The advantage in space is obvious once you think about what inks and powders actually do. Liquid inks rely on surface tension and settling; loose powders rely on gravity to stay in a bed. Neither behaves the way you want at 75 kPa cabin pressure with the floor falling away beneath you. By generating solid nanoparticles from a solid target and fixing them in place with a laser, Dry-ANM removes the fluid dynamics that make conventional additive electronics a gamble off-planet. The same approach has previously handled zinc oxide, indium tin oxide, and dielectric oxides, which opens the door to more than just wiring — sensors and functional device layers are on the table too.
What actually happened on the flight
To test whether the physics held up, the team took the machine aboard a modified Boeing 727 operated by Zero-G Corporation, flying parabolic maneuvers near Salina, Kansas. Each parabola delivers roughly 25 seconds of microgravity at the top of the arc before the aircraft pulls out and everyone inside briefly weighs nearly double. The printer ran through 50 of these cycles, producing antennas and conductive patterns in silver and copper during the weightless windows.

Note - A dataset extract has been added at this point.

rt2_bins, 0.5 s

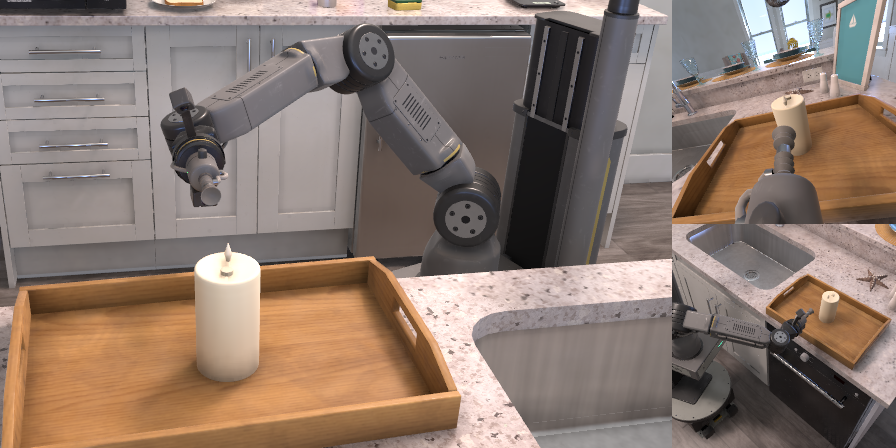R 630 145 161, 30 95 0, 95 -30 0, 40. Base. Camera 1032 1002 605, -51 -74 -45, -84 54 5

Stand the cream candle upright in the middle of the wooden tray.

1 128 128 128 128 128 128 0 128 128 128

The headline result is genuinely counterintuitive. You might expect microgravity to degrade print quality; instead, the silver got better. Silver traces printed in flight measured 13.8 microohm-centimeters of resistivity, versus 26.5 on the ground — a drop of roughly 49%. Lower resistivity means better conductivity, so the freefall silver was nearly twice as good a conductor as the identical process run in a lab. The researchers attribute this to how the nanoparticles pack and sinter without gravity-driven settling skewing the deposit.

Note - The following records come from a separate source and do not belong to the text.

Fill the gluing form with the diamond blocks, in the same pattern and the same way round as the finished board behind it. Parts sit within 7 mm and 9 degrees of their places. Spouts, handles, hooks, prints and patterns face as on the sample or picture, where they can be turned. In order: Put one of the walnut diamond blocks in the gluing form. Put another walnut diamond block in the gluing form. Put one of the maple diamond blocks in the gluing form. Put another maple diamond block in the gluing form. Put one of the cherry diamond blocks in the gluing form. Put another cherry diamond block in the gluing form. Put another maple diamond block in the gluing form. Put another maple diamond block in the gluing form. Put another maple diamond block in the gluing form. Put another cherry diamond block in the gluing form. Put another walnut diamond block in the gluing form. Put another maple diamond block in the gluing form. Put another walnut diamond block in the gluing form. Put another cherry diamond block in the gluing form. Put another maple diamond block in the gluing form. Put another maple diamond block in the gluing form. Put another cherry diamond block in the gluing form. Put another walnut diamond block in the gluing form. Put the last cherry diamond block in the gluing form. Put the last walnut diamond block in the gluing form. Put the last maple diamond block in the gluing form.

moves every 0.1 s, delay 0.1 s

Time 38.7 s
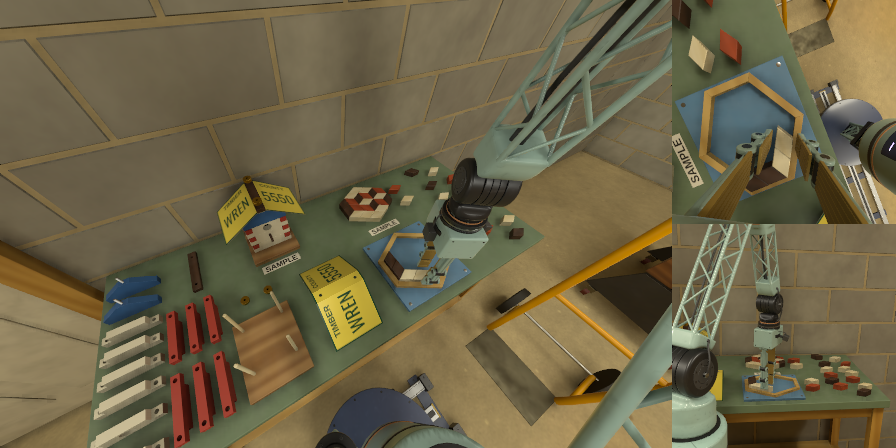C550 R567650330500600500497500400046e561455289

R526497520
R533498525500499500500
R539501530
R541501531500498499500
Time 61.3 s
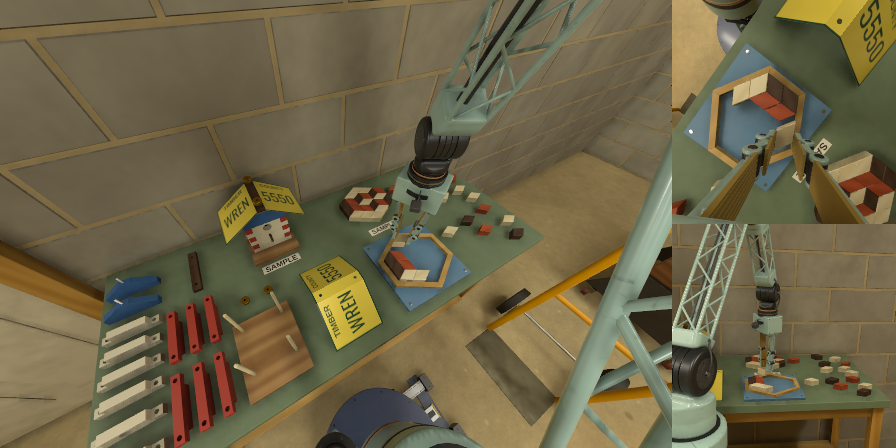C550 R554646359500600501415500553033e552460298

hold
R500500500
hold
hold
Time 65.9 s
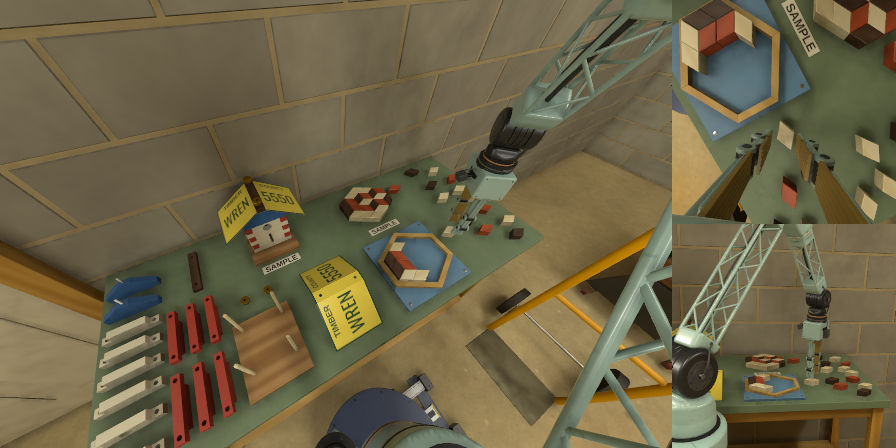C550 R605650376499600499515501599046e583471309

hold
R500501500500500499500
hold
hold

Copper told the opposite story, and the paper doesn't hide it: copper resistivity was 160.8 microohm-centimeters in flight against 41.3 on the ground. That's a substantial regression, and it's a useful reminder that "print electronics in space" is not a solved problem so much as a demonstrated capability with material-specific caveats. Silver clearly likes the environment; copper, at least under these parameters, does not. Figuring out why — and whether copper's behavior can be tuned back into range — is exactly the kind of question a proof-of-concept flight is meant to raise.
Why this is being built
The motivation is resupply. Right now, if a sensor fails on a long-duration mission or a crew needs a bespoke antenna, the part either flew up with them or it doesn't exist. There is no hardware store in orbit, and there won't be one on a transit to Mars. A machine that can turn a spool of raw silver or copper into a working conductive component on demand changes that calculus — astronauts could fabricate sensors, repair electronics, and produce replacement components without waiting months for a launch window.
The work isn't a one-lab effort. NASA awarded $1.5 million in 2022 to develop and test the platform, a collaboration between Auburn University and NASA's Marshall Space Flight Center, with the parabolic flights conducted by Zero-G Corporation. Lead researcher Masoud Mahjouri-Samani of Auburn — who also founded the startup NanoPrintek — headed a team including Colton Bevel, Adib Taba, Aarsh Patel, Steven Peeples, Jennifer M. Jones, and Curtis Hill of NASA Marshall.
What It Means for Makers
If you print electronics on a desktop today, the near-term takeaway is not that you'll be running a laser-ablation rig next year. This is space hardware with a space budget behind it. But the underlying idea is worth sitting with, because it inverts an assumption baked into nearly every conductive-printing workflow: that you need a prepared, liquid or powdered feedstock at all. Dry-ANM generates its material at the moment of printing, from bulk stock, and fixes it with light. That's a fundamentally different supply chain — no shelf-life on inks, no clogged nozzles, no solvent chemistry, and a feedstock that's just solid metal.
There's also a data point here that terrestrial researchers should chew on. A process that produced markedly better silver conductivity in microgravity is telling you something about how gravity distorts nanoparticle deposition on the ground. Understanding that mechanism could feed back into how we sinter and pack conductive traces in a normal lab, gravity and all. And the material split — silver thriving, copper faltering — is a healthy dose of realism. This is early, honest, peer-reviewed work that shows a capability and names its limits rather than overselling. That's the version of "manufacturing in space" worth paying attention to.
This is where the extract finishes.